Heavy is The Head That Wears The Crown
Earlier today I was talking to my dad on the phone, and when we finished having our conversation, I realized how free I've gotten with him over the years, compared to before, when talking to him felt like I was talking to a drill sergeant and one wrong word from me could see me get punished.
Back then, it was so bad that whenever I and my siblings were in the living room watching television and my dad came to sit with us, we would all get up one after the other and leave the room. This wasn't because we didn't want to be in the same room with him, but this was because we were scared of the man and didn't want to get punished by him for doing anything.
But the same wasn't the case for my mom, and this was because she rarely punished us for anything, and this was mostly because whenever we did something we weren't supposed to, she would wait until my dad got back home from work and then report us to him.

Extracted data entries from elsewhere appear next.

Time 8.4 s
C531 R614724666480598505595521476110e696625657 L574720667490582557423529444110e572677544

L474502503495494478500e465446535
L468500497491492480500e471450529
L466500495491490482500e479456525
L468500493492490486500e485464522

I believe a lot of mothers did this same thing, as the dad is always seen as the one who raises the cane on us, while after getting whooped by him, our mom would occasionally try to make us feel better one way or the other.
Now while this felt good at the time, I believe it was indirectly affecting us in ways we didn't know at the time because slowly, our brain was starting to come to the conclusion that the father was the danger, while the mother was where peace is.
And if you ask me, that was where it all started . That was where the fear for fathers and the love for mothers began. And although I do believe that it wasn't our mother's intention for us to fear our fathers and love them, that is what has been happening, and that is why a lot of kids these days would find it a lot easier spending time on the phone with their mom, while they can't even bear sitting in the same living room with their father for five minutes.
And this is sad, because it does hurt him, but as a man, he says nothing but suck it and probably just believes that was the price he had to pay to train his kids the right way.
My situation was not like you but I can understand the situation as it's the same in most of the families. Maybe I was lucky who played games with my father whenever he was around me.
It doesn't mean he didn't teach me any lesson. He was strict in some cases but he was not fearful one in my eyes to avoid him.